Милый мой, Морган. Дикий зверь живет в тебе. Он чует кровавые следы, оставленные тобой во мне, и запах крови кружит голову, лишает всякого рассудка. Зверь хочет накинуться на свою добычу, раствориться в безмятежной вседозволенности. Зверь хочет свободы, но боится не справиться с ней, не правда ли? И я… Я боюсь тебя так сильно, от одного твоего вида вдоль позвоночника проходит электрический разряд, и тысячи мурашек танцуют на моей коже. Ты никогда не терял контроля, и даже сейчас, в минуту слабости, ты едва ли примешь мое утешение.
А я здесь, живая и теплая. Я хочу протянуть к тебе руки, провести кончиками пальцев по твоему лицу, и хоть я знаю, что рука, позволившая себе такую фамильярность, тотчас же будет сломана, я все же смею надеяться…
Пей, Морган! Пусть яд овладеет твоим разумом, пусть струится вместо крови по твоим жилам, пусть вытекает из твоих зрачков, забирая с собой твою боль!
Не желая этого, я оказалась внутри твоей головы. Конечно, всему виной мое любопытство. Ты всегда носишь на шее медальон, никогда не снимаешь, а тут оставил его на столе — и я не сумела совладать с ужасным преступным любопытством!
Я открыла его и увидела потертый от времени клочок бумаги, на котором чернилами ты нарисовал свою семью, но только не чернила это были, а кровь…
А с обратной стороны бумага была вся исписана непонятными символами, и как только я прикоснулась к ним — тут же оказалась внутри. И я видела тебя, Морган, видела маленького отчаявшегося мальчика, такого одинокого и беспомощного. И я обняла тебя и принялась поить молоком волчицы, взявшимся невесть откуда, и твоя боль, такая всепоглощающая и невыразимая, будто вывернула меня наизнанку… И я видела, как этот маленький мальчик стал мужчиной, не знающим жалости и отступления, и чувствовала, что боль никуда не делась…
— Что. Ты. Здесь. Делаешь? — услышала вдруг девушка напряженный голос, разорвавший тишину в клочья.
Марин резко подскочила, лицо ее было все в слезах — она валялась на полу, в руках зажав медальон Моргана.
Медленно он опустил взгляд на свою святыню, оказавшуюся в чужих руках, и еще более медленно поднял его вновь на Марин.
— Что ты наделала? — прошипел он. — Как ты посмела прикоснуться к?.. — Морган осекся, ему не доставало воздуха. Впервые Марин видела его таким.
— Ты понимаешь, что ты не имела права прикасаться к моим личным вещам? — прорычал Король.
И на секунду лицо девушки странно дернулось, ей стало почти смешно от неуместности этих слов из его уст, от невозможной грусти и боли, от своего дурацкого любопытства и липкого страха, который заполз ей за шиворот.
И Марин попыталась встать, подняться с колен, но неловко зацепилась краем платья за ножку стола, и все это так жалко… и это еще больше распаляло ярость Короля.

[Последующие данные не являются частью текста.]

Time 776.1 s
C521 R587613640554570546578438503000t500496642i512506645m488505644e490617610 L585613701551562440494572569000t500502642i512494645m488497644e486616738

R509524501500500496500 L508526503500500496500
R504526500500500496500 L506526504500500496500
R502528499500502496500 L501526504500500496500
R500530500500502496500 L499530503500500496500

— Я… понимаю Вас, — кротко произнесла она, потупив глаза, а затем посмотрела на него, и в ее глазах было столько искреннего сочувствия, что Моргану захотелось ее убить, уничтожить, раздавить мелкую букашку, содрать кожу с ее лица собственными руками, впиться ногтями в ее глаза и вытащить их из глазниц!

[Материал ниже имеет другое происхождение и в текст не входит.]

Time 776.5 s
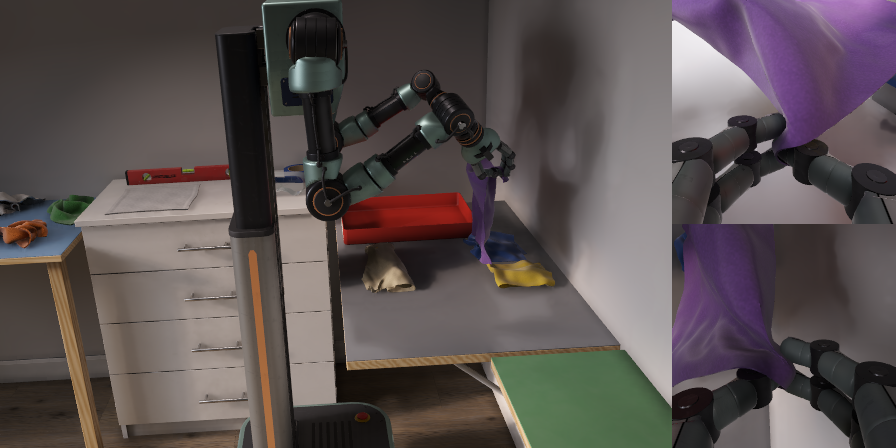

Это было последней каплей! В секунду преодолев расстояние, разделяющее их, он рывком поднял девушку на ноги и схватил за горло, упиваясь животным страхом, мелькнувшим в ее глазах. Упиваясь своей абсолютной властью, уже ничего не соображая, он просто хотел отомстить за свое унижение!
Он чувствовал себя изнасилованным! Это было подобно расправе палача, самой жестокой из всех доступных ему — когда актеру-уродцу, всю жизнь скрывающему свое безобразное лицо под маской красавца, безжалостно содрали маску перед толпой его поклонников! И самое ужасное — это сочувствие глупой, вздорной, не знающей горя девчонки! Ее плоские примитивные поверхностные мыслишки, ее самонадеянность — она, видите ли, поняла! Морган ненавидел людей, он считал их жутким гнойным наростом на теле прекраснейшей из всех планет, и он хотел освободить планету от алчных слабых прогнивших существ, именно поэтому он дал пристанище всем изгоям и калекам, показав им, что мир живой, и можно с ним общаться! Показал, что физическая оболочка — это ерунда, и главное — настроить в себе струны вечности. Конечно, порой его же подданные поражались жестокости, с которой Морган судил людей, но они заслужили это!